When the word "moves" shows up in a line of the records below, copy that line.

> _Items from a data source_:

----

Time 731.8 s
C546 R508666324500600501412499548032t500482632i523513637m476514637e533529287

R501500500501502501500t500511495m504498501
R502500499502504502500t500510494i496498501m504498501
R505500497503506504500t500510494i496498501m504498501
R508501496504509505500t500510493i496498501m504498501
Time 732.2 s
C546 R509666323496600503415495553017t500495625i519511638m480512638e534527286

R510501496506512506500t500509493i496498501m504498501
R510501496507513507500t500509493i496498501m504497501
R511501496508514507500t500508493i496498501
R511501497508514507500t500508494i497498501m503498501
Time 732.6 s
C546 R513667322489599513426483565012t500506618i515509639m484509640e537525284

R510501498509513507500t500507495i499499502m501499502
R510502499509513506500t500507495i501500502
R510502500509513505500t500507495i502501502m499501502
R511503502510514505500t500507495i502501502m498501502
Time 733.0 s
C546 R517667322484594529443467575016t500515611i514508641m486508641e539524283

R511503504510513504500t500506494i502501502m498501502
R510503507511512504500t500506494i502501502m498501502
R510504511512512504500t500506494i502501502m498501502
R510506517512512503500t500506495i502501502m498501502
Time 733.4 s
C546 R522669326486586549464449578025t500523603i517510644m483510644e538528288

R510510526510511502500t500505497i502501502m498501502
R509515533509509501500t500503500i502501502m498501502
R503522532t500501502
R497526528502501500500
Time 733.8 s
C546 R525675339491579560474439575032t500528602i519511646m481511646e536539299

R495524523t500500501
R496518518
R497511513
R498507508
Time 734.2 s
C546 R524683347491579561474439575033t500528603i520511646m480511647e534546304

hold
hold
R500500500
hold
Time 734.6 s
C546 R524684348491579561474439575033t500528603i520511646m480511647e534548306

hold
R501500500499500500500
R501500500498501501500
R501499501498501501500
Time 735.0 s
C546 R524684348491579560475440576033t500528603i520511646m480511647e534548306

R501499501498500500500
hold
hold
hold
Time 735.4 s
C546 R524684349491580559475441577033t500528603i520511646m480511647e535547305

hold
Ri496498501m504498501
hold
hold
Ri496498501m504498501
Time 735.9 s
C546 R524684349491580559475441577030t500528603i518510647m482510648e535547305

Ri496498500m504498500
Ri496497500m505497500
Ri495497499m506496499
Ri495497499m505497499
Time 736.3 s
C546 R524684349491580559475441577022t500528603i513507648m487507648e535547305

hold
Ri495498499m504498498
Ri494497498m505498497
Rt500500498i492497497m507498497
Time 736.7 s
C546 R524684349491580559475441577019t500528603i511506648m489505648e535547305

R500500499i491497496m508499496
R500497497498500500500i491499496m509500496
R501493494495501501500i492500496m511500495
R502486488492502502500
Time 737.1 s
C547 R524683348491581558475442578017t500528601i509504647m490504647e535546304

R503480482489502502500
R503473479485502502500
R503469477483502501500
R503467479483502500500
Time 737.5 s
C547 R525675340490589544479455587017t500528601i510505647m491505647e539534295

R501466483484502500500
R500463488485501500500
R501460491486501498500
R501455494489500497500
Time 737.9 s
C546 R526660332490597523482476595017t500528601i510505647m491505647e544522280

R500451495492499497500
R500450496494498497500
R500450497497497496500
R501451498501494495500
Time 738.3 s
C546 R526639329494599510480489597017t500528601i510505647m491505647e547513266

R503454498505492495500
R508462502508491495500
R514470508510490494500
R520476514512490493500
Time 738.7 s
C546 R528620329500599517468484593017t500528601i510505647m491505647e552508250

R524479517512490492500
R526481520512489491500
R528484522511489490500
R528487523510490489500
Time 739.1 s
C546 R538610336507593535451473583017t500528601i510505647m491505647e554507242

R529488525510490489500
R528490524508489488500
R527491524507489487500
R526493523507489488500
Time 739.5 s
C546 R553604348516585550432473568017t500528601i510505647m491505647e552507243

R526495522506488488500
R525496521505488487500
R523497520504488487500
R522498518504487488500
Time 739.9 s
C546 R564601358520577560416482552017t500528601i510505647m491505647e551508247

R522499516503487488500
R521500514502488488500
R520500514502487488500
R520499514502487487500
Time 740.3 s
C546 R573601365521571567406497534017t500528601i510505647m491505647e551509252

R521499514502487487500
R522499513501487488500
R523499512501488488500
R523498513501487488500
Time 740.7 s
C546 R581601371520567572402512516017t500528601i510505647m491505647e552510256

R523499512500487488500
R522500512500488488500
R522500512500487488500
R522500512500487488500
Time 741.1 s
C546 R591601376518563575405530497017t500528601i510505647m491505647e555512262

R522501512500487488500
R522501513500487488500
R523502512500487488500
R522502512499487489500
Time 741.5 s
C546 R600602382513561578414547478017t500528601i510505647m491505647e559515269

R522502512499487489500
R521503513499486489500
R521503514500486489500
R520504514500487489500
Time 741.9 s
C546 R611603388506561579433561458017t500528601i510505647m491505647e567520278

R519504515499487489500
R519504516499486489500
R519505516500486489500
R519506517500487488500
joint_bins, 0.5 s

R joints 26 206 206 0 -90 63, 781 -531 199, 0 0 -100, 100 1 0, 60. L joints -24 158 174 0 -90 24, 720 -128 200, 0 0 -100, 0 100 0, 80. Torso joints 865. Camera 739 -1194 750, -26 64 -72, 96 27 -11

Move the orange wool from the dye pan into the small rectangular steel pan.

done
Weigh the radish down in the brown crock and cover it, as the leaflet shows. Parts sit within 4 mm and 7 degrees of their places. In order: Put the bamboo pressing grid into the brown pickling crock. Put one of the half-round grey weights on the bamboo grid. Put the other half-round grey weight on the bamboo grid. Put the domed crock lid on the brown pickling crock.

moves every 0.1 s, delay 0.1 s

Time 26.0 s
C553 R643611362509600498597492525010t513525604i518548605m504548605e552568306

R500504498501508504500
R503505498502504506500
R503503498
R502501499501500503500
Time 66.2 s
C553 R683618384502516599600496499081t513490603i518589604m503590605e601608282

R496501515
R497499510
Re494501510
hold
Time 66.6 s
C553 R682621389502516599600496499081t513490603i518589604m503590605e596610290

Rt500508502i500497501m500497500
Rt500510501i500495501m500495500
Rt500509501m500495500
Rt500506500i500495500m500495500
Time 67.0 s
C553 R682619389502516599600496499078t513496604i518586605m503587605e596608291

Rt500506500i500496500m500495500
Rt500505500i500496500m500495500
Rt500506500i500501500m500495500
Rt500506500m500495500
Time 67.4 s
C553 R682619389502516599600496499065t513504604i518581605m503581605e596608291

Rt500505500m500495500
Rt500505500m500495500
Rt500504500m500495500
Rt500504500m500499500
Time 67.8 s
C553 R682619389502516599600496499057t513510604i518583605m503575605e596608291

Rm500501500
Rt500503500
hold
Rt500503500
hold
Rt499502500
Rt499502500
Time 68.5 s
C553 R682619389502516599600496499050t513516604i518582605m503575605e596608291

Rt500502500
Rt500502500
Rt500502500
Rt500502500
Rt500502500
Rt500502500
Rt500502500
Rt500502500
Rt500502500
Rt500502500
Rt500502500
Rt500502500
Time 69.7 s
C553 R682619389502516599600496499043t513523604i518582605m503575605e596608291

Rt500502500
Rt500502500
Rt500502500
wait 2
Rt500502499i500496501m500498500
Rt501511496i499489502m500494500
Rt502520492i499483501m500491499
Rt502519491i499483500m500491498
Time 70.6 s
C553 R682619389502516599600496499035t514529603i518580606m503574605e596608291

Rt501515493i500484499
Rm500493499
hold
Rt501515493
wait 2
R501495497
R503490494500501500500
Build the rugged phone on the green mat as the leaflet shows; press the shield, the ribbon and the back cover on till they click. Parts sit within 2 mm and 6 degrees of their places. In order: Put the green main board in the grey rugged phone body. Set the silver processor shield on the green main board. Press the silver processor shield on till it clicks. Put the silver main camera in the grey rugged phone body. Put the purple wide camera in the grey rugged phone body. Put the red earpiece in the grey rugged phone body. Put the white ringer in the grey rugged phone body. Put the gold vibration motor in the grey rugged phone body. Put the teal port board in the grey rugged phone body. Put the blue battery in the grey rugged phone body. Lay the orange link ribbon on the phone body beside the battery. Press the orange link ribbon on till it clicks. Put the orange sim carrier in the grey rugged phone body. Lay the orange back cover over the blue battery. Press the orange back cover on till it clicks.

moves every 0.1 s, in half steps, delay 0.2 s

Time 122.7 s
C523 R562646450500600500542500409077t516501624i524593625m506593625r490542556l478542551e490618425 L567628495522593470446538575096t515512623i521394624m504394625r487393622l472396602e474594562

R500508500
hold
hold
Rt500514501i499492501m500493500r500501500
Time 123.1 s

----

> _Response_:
moves every 0.1 s, delay 0.1 s
moves every 0.1 s, in half steps, delay 0.2 s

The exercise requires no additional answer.